陆阳没什么胃口,他和许瑶在外边已经吃过了,许家吃饭比较晚。
二房的许平夹了一块鱼,阴阳怪气地说道:
“最近一些日子,十大商户的人对我们许家可是各种打压。太公,你要是将酒楼的生意交给我打理,哪有这种事。”
许家太公的脸色很是不好。
年夜饭,许平是哪壶不开提哪壶。
许平似乎没有看到太公难看的脸色,继续自顾自地说道:
“我看呀,酒曲的配额上,我们许家多半连往年的一成都拿不到。”
许家太公喝了几口酒。
无论是烈酒仙人醉,还是虞美人皆为好酒。
谪仙居最近的生意很是不错,不少达官显贵进入谪仙居为的就是上一两口仙人醉。
其他酒楼的生意被他们许家抢走了一大半。
只是宋廉那儿
许家太公有所顾虑,长叹了口气。
“太公,得罪了宋大人,我们许家没什么好果子吃。
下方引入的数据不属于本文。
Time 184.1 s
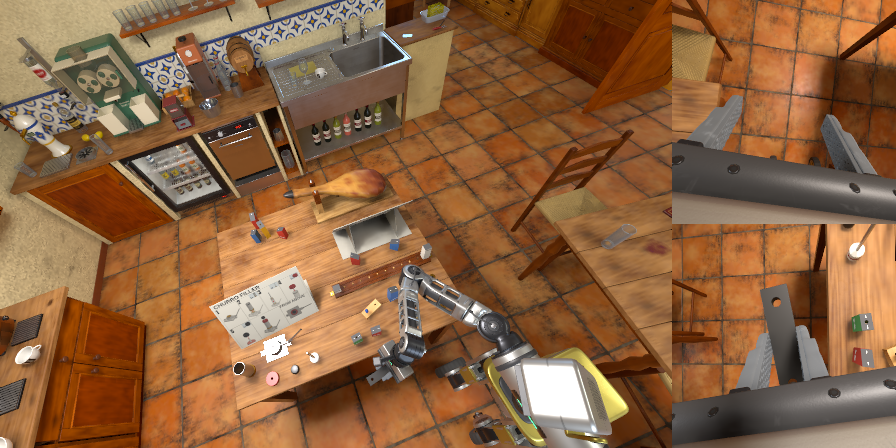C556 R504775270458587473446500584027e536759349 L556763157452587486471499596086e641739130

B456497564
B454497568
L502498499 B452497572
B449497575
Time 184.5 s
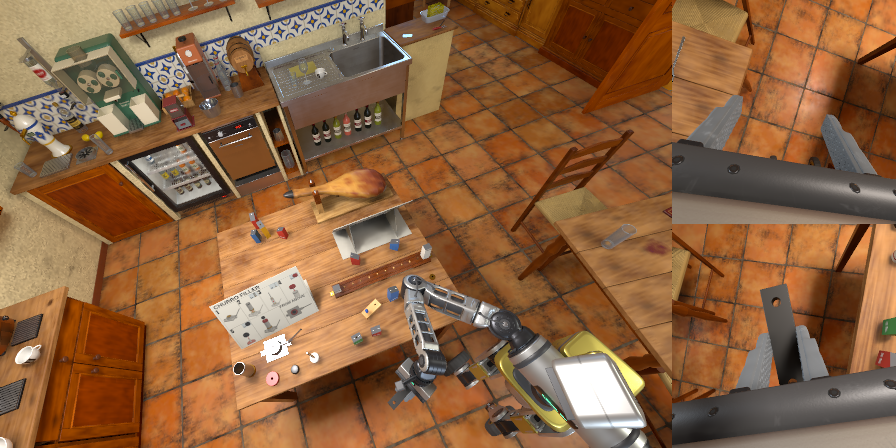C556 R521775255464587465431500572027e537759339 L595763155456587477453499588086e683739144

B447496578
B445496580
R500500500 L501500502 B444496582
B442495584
哼,你将酒楼的生意交给我们二房吧。”
许平赶紧说道。
“闭嘴。”
许家太公没好气地呵斥,转而看向正在小酌的陆阳,“那郭将军可有派人来请你?前日,郭姑娘不是有意邀你去做客嘛?”
陆阳摇了摇头。
他本是等过完年再去拜访郭绪。
“太公,你糊涂了,郭将军怎会特意邀请他?”
许平看出这老家伙的意图,直接泼冷水,“老话说官官相护,郭将军不会帮我们许家,他只会帮宋大人。”
陆阳抬眼看向许平。
这老六还知道官官相护。
他以为对方是一个什么都不懂的傻子。
在他们说话时,一个小人急匆匆地跑了过来,叫道:
“老爷,一个大人物来了,说是要见姑爷。”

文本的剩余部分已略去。